Case study · 2024
Yukti: a workable, end-to-end RAG stack
A complete RAG application built to be understood: ingestion, embeddings, retrieval, an evaluation harness, and a UI. Small enough to read, real enough to deploy.
Author · Maintainer
Stack
Python · FastAPI · ARQ · Unstructured.io · Docling · pgvector · Qdrant · LiteLLM · Vite · React · Tailwind · Docker
Outcomes
- End-to-end reference implementation people can clone, read, and ship from.
- Companion frontend and backend repos kept intentionally small so the architecture is the documentation.
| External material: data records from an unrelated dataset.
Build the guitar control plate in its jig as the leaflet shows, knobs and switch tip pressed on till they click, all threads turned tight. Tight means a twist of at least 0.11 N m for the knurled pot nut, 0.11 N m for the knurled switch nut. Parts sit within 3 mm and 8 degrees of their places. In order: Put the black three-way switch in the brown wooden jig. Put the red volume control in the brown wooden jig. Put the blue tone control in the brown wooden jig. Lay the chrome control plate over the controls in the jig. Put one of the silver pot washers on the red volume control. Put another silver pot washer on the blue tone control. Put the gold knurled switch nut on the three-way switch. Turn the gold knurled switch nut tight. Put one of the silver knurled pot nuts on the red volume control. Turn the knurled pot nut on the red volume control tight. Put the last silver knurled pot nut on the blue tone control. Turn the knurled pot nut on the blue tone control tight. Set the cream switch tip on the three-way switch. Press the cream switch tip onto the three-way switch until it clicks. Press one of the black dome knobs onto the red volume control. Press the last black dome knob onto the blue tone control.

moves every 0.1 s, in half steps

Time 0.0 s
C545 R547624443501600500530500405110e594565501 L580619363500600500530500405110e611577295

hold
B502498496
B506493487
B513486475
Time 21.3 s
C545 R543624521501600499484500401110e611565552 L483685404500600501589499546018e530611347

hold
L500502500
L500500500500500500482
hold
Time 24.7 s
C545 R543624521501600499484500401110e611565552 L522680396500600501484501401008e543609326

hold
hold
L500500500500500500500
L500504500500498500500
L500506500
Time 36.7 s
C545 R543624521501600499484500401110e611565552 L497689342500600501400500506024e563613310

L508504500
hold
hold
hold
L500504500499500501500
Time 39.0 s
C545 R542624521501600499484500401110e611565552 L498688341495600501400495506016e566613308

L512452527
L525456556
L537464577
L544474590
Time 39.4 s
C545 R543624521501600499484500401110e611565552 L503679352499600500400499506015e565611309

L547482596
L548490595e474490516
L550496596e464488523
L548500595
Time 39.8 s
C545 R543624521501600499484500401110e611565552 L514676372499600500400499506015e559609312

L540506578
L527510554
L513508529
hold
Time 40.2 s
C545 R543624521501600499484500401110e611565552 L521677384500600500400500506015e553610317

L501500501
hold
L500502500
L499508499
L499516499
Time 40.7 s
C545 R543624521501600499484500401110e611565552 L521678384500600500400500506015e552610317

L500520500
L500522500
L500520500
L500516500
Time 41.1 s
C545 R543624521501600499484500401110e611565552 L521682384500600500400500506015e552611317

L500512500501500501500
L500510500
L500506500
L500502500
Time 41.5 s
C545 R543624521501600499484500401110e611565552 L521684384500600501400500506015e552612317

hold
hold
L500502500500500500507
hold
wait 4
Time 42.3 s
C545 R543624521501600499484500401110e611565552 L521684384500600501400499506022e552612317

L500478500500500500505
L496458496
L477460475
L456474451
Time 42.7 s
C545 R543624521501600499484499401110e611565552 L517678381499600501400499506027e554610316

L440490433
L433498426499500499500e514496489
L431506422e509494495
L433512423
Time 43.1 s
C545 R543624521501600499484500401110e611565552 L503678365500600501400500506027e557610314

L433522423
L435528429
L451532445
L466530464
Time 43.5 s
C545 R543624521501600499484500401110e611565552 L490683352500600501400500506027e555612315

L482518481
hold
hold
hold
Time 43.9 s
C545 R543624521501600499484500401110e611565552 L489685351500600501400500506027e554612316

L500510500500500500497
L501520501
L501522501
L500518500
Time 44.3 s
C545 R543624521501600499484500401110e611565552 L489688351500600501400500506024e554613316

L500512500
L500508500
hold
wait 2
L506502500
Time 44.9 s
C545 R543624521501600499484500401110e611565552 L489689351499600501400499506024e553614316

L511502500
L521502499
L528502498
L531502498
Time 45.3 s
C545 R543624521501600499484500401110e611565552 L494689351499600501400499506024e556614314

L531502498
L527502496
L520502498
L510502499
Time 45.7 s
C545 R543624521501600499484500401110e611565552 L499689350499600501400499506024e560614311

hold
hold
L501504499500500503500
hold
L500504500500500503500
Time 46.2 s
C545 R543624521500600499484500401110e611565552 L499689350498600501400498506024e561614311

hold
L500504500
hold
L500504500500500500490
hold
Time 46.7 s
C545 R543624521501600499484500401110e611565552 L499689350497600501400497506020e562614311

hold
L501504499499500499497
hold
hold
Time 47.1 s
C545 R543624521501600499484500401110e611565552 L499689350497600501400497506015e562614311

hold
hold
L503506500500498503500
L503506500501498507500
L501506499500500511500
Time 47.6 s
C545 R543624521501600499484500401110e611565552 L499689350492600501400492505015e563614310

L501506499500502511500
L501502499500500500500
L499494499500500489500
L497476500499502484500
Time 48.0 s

- Multi-tenant RAG framework with semantic chunking, multi-LLM eval harness, and a real operator console.
What I owned
Architecture, code, docs, and review. Yukti is a deliberately small RAG application; its job is to be readable end-to-end so someone can understand what a production RAG system actually looks like (and not just the part the framework demo shows).
What shipped
A FastAPI-based backend that handles document ingestion, chunking, embedding, retrieval, and answer synthesis; a Next.js frontend that consumes the same API; and the connective tissue (Docker, env, eval scripts) you’d need to actually run it. The split between yukti and yukti-frontend keeps each repo focused.
Lessons
Most “RAG frameworks” are actually opinions hiding as APIs. The fastest way to teach RAG is to show the whole loop in code small enough to fit in your head, and then let people swap pieces out one at a time as they outgrow the defaults.